[hebrew] Re: variation selectors for combining characters (was: Hebrew composition model, with cantillation marks)

From: Philippe Verdy ([email protected])
Date: Tue Nov 04 2003 - 10:14:27 EST

Next message: Jill Ramonsky: "RE: UTF-16 inside UTF-8"

Previous message: David E. Hollingsworth: "Re: UTF-16 inside UTF-8"
Messages sorted by: [ date ] [ thread ] [ subject ] [ author ] [ attachment ]
Mail actions: [ respond to this message ] [ mail a new topic ]

From: "Philippe Verdy" <[email protected]>
> All that can be done is to create a new variation selector for combining
> characters. It could be created:
> - either within a new generic set of variation selectors for combining
> characters (noted CVSn here) to produce sequences like <HEBREW POINT
> METEG><CVSn>;
> - or as Hebrew specific variation selectors for Hebrew combining
> characters (noted HVSn here); this would produce sequences like <HEBREW
> POINT METEG><HEBREW HVSn> which should be treated at <HEBREW POINT METEG>
by
> renderers or collators that do not implement this variation selector.
>
> In either case, such types of variation selector sequences needed to
> override the rendered position of the previous combining character should
be
> allowed only for registered sequences, like with other base characters
with
> known variants.

I forgot also the problem caused by the normalization of combining sequences
which would include such variation selector sequences. Such sequence would
need to be stable across normalization and should be treated equivalently in
all canonically equivalent order.

Suppose that other diacritics are coded before METEG:
<BASE(cc=0)><diacritic(cc=x)><METEG(cc=y)><HVS (cc=0)>
- if x > y, then normalization will reorder it to:
<BASE(cc=0)><METEG(cc=y)><diacritic(cc=x)><HVS (cc=0)>
and so the HVS will not work as expected to create a glyph variant of the
METEG, but of the other diacritic.
- if x < y, then normalization will keep the order, but the second sequence
will still be canonically equivalent to the first one.
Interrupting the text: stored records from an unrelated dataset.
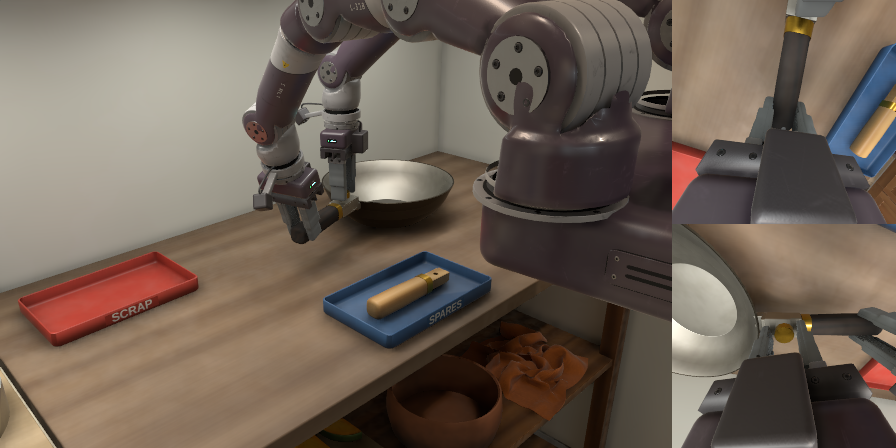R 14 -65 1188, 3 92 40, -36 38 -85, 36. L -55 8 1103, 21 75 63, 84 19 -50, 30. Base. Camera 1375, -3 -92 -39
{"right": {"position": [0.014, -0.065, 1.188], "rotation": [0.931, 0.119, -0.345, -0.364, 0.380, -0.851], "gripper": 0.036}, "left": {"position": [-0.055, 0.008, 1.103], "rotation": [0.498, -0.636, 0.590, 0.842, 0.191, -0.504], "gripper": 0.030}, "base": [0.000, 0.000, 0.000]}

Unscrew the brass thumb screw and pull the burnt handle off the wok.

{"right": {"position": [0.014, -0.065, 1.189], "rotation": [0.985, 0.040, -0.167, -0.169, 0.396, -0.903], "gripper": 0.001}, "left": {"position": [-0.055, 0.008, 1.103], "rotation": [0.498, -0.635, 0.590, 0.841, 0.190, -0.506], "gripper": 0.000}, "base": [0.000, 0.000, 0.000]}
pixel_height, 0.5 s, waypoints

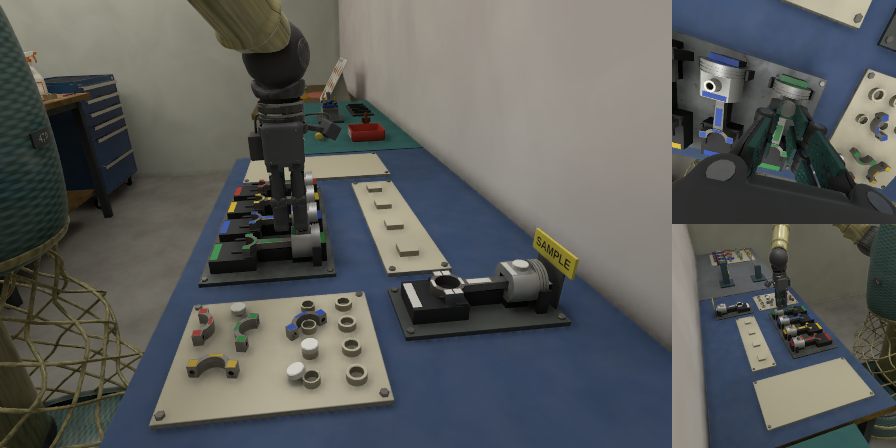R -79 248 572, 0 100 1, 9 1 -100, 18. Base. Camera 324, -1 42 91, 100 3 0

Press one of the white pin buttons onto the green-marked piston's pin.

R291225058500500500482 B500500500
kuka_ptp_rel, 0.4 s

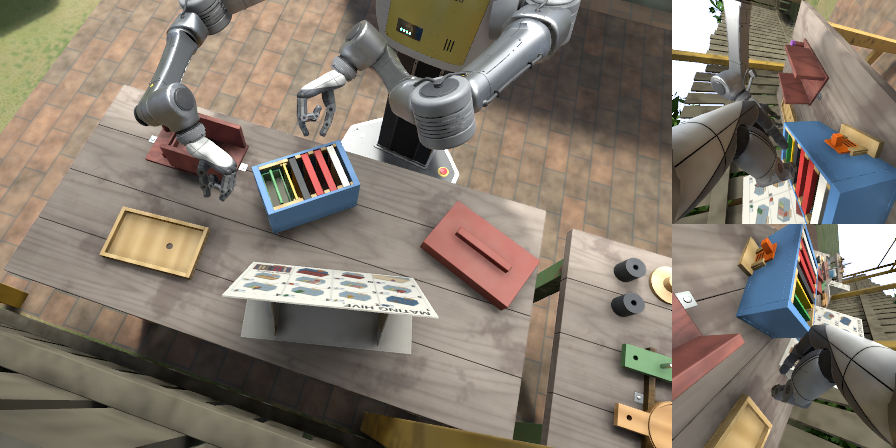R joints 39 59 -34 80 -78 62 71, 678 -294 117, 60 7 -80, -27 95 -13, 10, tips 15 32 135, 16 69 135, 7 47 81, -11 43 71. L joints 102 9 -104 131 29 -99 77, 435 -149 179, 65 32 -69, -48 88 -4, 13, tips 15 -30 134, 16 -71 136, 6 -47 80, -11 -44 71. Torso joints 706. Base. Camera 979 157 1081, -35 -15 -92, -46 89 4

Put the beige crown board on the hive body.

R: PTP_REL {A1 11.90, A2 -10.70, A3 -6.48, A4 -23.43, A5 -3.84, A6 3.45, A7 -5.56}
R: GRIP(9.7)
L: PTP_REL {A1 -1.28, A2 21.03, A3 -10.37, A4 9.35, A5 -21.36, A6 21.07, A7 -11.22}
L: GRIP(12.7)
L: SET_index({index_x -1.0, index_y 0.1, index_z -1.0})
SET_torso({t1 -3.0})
So what would be needed is a set of variation selectors for each possible
combining class value, so that a CVSn character can remain stable and
attached to the right combining character in all canonically equivalent
strings.

So this would require encoding the new variation selector with the SAME
combining class as the one for METEG to which it applies.

Of course we have plenty of space in special plane 14 to allocate them. But
this decision is architectural (and could be used also as a easy way to
extend other scripts, for example to represent variations of Latin accents,
like the presentation of the cedilla/comma-above, or the rounded/angular
form of the circumflex, or the 9-shaped/stroke-shaped appearance of the
accute accent, if this ever has some distinctful meaning in a multilanguage
environment).

The other question is how many selectors will be needed: we have 256
selectors for base characters, will we need 256 selectors for each possible
combining class except class 0 (this would nearly fill a complete plane)?

If such choice is not made, I don't see the interest of encoding a variation
selector for Hebrew, and in fact it may be much more simple to encode a new
<HEBREW POINT MEDIAL METEG> combining character (maybe with a compatibility
decomposition to <HEBREW POINT METEG> if this helps producing at least a
approximate rendering on legacy renderers).

Next message: Jill Ramonsky: "RE: UTF-16 inside UTF-8"
Previous message: David E. Hollingsworth: "Re: UTF-16 inside UTF-8"
Messages sorted by: [ date ] [ thread ] [ subject ] [ author ] [ attachment ]
Mail actions: [ respond to this message ] [ mail a new topic ]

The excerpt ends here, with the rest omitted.